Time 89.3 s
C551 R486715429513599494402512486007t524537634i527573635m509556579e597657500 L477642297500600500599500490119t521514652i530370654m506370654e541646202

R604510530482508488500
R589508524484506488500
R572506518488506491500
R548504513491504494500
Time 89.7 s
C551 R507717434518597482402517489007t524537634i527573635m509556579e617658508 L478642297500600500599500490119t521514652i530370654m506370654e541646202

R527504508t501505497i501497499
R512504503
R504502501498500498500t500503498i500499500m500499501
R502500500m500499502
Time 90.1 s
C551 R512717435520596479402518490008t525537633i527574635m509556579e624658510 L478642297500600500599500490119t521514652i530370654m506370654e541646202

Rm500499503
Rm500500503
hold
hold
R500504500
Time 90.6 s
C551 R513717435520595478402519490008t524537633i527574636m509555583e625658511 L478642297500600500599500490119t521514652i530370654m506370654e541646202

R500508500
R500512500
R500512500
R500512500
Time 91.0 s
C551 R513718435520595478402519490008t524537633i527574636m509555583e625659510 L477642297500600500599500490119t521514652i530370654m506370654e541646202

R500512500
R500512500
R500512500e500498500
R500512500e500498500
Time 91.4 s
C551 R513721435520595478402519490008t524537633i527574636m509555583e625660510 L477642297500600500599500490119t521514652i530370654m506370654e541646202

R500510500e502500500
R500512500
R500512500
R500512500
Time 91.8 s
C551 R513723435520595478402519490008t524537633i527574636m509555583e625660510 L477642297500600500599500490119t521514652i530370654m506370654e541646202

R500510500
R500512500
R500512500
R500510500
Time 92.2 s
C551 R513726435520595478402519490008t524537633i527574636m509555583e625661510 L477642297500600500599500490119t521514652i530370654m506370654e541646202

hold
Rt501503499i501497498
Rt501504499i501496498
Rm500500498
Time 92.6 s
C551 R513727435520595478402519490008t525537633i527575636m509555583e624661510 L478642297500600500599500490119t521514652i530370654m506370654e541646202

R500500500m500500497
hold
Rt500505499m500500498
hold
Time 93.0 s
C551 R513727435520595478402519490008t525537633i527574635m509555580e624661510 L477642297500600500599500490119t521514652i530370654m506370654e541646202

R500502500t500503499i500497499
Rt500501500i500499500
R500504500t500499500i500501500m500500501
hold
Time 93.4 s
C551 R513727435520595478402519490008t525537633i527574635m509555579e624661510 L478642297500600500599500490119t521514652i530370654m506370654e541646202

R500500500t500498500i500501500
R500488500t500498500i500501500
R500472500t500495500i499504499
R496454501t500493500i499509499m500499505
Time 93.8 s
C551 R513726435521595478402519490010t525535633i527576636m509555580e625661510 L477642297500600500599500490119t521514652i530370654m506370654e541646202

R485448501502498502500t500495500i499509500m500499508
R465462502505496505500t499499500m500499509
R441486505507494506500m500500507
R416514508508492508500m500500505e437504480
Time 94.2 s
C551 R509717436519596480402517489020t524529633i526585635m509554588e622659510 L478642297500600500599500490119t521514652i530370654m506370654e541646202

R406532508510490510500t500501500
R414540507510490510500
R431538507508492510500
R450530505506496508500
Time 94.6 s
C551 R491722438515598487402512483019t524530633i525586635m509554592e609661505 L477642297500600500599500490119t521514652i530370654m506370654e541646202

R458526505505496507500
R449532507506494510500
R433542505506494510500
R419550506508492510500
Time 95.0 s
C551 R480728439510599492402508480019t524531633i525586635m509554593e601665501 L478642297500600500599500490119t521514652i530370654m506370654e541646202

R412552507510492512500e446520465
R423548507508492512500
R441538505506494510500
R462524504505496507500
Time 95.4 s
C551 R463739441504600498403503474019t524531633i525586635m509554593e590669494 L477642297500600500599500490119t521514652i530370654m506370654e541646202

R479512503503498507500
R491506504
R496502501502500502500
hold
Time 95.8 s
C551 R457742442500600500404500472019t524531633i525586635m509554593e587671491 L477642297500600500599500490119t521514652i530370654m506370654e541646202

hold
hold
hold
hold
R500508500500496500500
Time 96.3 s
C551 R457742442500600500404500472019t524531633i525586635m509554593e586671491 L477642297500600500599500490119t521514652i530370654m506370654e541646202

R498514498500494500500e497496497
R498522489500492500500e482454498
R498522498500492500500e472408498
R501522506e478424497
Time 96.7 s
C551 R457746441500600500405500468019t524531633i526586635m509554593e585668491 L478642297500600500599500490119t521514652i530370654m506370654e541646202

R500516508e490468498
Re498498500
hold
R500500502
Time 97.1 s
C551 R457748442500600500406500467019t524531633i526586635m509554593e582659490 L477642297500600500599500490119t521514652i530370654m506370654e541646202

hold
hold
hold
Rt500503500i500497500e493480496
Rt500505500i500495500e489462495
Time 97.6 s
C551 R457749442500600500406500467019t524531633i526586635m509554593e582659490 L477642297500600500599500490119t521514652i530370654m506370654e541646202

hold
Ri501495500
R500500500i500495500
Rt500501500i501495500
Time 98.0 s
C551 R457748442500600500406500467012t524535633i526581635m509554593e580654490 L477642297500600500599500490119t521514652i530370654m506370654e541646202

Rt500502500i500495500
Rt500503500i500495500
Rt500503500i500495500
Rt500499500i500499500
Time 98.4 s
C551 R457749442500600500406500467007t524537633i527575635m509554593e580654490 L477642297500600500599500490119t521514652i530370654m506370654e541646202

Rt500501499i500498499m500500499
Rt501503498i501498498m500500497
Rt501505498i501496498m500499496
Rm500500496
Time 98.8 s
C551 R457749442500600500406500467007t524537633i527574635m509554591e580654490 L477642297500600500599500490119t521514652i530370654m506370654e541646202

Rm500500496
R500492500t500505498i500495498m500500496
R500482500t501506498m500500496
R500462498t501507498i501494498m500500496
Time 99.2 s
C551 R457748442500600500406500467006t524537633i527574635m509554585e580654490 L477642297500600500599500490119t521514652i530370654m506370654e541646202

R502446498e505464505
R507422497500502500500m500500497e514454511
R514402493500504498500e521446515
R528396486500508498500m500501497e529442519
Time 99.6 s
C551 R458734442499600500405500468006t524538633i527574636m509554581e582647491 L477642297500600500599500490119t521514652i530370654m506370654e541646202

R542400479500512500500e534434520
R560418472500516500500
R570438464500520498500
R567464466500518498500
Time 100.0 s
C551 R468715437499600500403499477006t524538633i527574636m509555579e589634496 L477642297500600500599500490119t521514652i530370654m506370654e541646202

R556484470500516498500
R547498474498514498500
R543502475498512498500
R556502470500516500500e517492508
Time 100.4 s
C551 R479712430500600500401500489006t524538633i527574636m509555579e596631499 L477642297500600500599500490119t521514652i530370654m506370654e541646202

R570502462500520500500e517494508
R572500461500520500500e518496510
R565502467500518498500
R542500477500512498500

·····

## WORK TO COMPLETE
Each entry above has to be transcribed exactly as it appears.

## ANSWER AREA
Time 89.3 s
C551 R486715429513599494402512486007t524537634i527573635m509556579e597657500 L477642297500600500599500490119t521514652i530370654m506370654e541646202

R604510530482508488500
R589508524484506488500
R572506518488506491500
R548504513491504494500
Time 89.7 s
C551 R507717434518597482402517489007t524537634i527573635m509556579e617658508 L478642297500600500599500490119t521514652i530370654m506370654e541646202

R527504508t501505497i501497499
R512504503
R504502501498500498500t500503498i500499500m500499501
R502500500m500499502
Time 90.1 s
C551 R512717435520596479402518490008t525537633i527574635m509556579e624658510 L478642297500600500599500490119t521514652i530370654m506370654e541646202

Rm500499503
Rm500500503
hold
hold
R500504500
Time 90.6 s
C551 R513717435520595478402519490008t524537633i527574636m509555583e625658511 L478642297500600500599500490119t521514652i530370654m506370654e541646202

R500508500
R500512500
R500512500
R500512500
Time 91.0 s
C551 R513718435520595478402519490008t524537633i527574636m509555583e625659510 L477642297500600500599500490119t521514652i530370654m506370654e541646202

R500512500
R500512500
R500512500e500498500
R500512500e500498500
Time 91.4 s
C551 R513721435520595478402519490008t524537633i527574636m509555583e625660510 L477642297500600500599500490119t521514652i530370654m506370654e541646202

R500510500e502500500
R500512500
R500512500
R500512500
Time 91.8 s
C551 R513723435520595478402519490008t524537633i527574636m509555583e625660510 L477642297500600500599500490119t521514652i530370654m506370654e541646202

R500510500
R500512500
R500512500
R500510500
Time 92.2 s
C551 R513726435520595478402519490008t524537633i527574636m509555583e625661510 L477642297500600500599500490119t521514652i530370654m506370654e541646202

hold
Rt501503499i501497498
Rt501504499i501496498
Rm500500498
Time 92.6 s
C551 R513727435520595478402519490008t525537633i527575636m509555583e624661510 L478642297500600500599500490119t521514652i530370654m506370654e541646202

R500500500m500500497
hold
Rt500505499m500500498
hold
Time 93.0 s
C551 R513727435520595478402519490008t525537633i527574635m509555580e624661510 L477642297500600500599500490119t521514652i530370654m506370654e541646202

R500502500t500503499i500497499
Rt500501500i500499500
R500504500t500499500i500501500m500500501
hold
Time 93.4 s
C551 R513727435520595478402519490008t525537633i527574635m509555579e624661510 L478642297500600500599500490119t521514652i530370654m506370654e541646202

R500500500t500498500i500501500
R500488500t500498500i500501500
R500472500t500495500i499504499
R496454501t500493500i499509499m500499505
Time 93.8 s
C551 R513726435521595478402519490010t525535633i527576636m509555580e625661510 L477642297500600500599500490119t521514652i530370654m506370654e541646202

R485448501502498502500t500495500i499509500m500499508
R465462502505496505500t499499500m500499509
R441486505507494506500m500500507
R416514508508492508500m500500505e437504480
Time 94.2 s
C551 R509717436519596480402517489020t524529633i526585635m509554588e622659510 L478642297500600500599500490119t521514652i530370654m506370654e541646202

R406532508510490510500t500501500
R414540507510490510500
R431538507508492510500
R450530505506496508500
Time 94.6 s
C551 R491722438515598487402512483019t524530633i525586635m509554592e609661505 L477642297500600500599500490119t521514652i530370654m506370654e541646202

R458526505505496507500
R449532507506494510500
R433542505506494510500
R419550506508492510500
Time 95.0 s
C551 R480728439510599492402508480019t524531633i525586635m509554593e601665501 L478642297500600500599500490119t521514652i530370654m506370654e541646202

R412552507510492512500e446520465
R423548507508492512500
R441538505506494510500
R462524504505496507500
Time 95.4 s
C551 R463739441504600498403503474019t524531633i525586635m509554593e590669494 L477642297500600500599500490119t521514652i530370654m506370654e541646202

R479512503503498507500
R491506504
R496502501502500502500
hold
Time 95.8 s
C551 R457742442500600500404500472019t524531633i525586635m509554593e587671491 L477642297500600500599500490119t521514652i530370654m506370654e541646202

hold
hold
hold
hold
R500508500500496500500
Time 96.3 s
C551 R457742442500600500404500472019t524531633i525586635m509554593e586671491 L477642297500600500599500490119t521514652i530370654m506370654e541646202

R498514498500494500500e497496497
R498522489500492500500e482454498
R498522498500492500500e472408498
R501522506e478424497
Time 96.7 s
C551 R457746441500600500405500468019t524531633i526586635m509554593e585668491 L478642297500600500599500490119t521514652i530370654m506370654e541646202

R500516508e490468498
Re498498500
hold
R500500502
Time 97.1 s
C551 R457748442500600500406500467019t524531633i526586635m509554593e582659490 L477642297500600500599500490119t521514652i530370654m506370654e541646202

hold
hold
hold
Rt500503500i500497500e493480496
Rt500505500i500495500e489462495
Time 97.6 s
C551 R457749442500600500406500467019t524531633i526586635m509554593e582659490 L477642297500600500599500490119t521514652i530370654m506370654e541646202

hold
Ri501495500
R500500500i500495500
Rt500501500i501495500
Time 98.0 s
C551 R457748442500600500406500467012t524535633i526581635m509554593e580654490 L477642297500600500599500490119t521514652i530370654m506370654e541646202

Rt500502500i500495500
Rt500503500i500495500
Rt500503500i500495500
Rt500499500i500499500
Time 98.4 s
C551 R457749442500600500406500467007t524537633i527575635m509554593e580654490 L477642297500600500599500490119t521514652i530370654m506370654e541646202

Rt500501499i500498499m500500499
Rt501503498i501498498m500500497
Rt501505498i501496498m500499496
Rm500500496
Time 98.8 s
C551 R457749442500600500406500467007t524537633i527574635m509554591e580654490 L477642297500600500599500490119t521514652i530370654m506370654e541646202

Rm500500496
R500492500t500505498i500495498m500500496
R500482500t501506498m500500496
R500462498t501507498i501494498m500500496
Time 99.2 s
C551 R457748442500600500406500467006t524537633i527574635m509554585e580654490 L477642297500600500599500490119t521514652i530370654m506370654e541646202

R502446498e505464505
R507422497500502500500m500500497e514454511
R514402493500504498500e521446515
R528396486500508498500m500501497e529442519
Time 99.6 s
C551 R458734442499600500405500468006t524538633i527574636m509554581e582647491 L477642297500600500599500490119t521514652i530370654m506370654e541646202

R542400479500512500500e534434520
R560418472500516500500
R570438464500520498500
R567464466500518498500
Time 100.0 s
C551 R468715437499600500403499477006t524538633i527574636m509555579e589634496 L477642297500600500599500490119t521514652i530370654m506370654e541646202

R556484470500516498500
R547498474498514498500
R543502475498512498500
R556502470500516500500e517492508
Time 100.4 s
C551 R479712430500600500401500489006t524538633i527574636m509555579e596631499 L477642297500600500599500490119t521514652i530370654m506370654e541646202

R570502462500520500500e517494508
R572500461500520500500e518496510
R565502467500518498500
R542500477500512498500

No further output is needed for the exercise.